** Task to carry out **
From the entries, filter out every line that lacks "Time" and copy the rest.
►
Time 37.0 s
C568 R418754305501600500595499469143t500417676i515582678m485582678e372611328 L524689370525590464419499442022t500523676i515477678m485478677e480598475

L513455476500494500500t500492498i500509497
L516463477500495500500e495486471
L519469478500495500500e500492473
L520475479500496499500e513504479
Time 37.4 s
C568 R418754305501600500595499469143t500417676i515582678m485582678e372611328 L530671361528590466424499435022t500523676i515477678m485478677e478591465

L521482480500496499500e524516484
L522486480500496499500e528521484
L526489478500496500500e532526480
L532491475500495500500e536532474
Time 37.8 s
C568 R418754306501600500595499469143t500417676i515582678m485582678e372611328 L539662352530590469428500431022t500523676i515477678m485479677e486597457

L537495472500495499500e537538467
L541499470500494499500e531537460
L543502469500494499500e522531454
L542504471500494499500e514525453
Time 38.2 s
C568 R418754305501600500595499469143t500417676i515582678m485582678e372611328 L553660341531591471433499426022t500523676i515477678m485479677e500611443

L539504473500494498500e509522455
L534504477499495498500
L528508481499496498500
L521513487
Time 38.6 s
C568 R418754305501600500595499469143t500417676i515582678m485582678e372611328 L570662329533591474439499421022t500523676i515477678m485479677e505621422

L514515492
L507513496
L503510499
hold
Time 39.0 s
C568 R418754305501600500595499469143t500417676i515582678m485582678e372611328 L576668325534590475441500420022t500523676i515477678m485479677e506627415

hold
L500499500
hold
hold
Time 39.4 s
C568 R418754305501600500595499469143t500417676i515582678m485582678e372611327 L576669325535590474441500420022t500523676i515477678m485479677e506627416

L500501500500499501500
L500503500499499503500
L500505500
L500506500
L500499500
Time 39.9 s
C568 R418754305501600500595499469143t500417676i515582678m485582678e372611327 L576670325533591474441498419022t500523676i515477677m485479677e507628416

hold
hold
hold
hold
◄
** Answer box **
Time 37.0 s
Time 37.4 s
Time 37.8 s
Time 38.2 s
Time 38.6 s
Time 39.0 s
Time 39.4 s
Time 39.9 s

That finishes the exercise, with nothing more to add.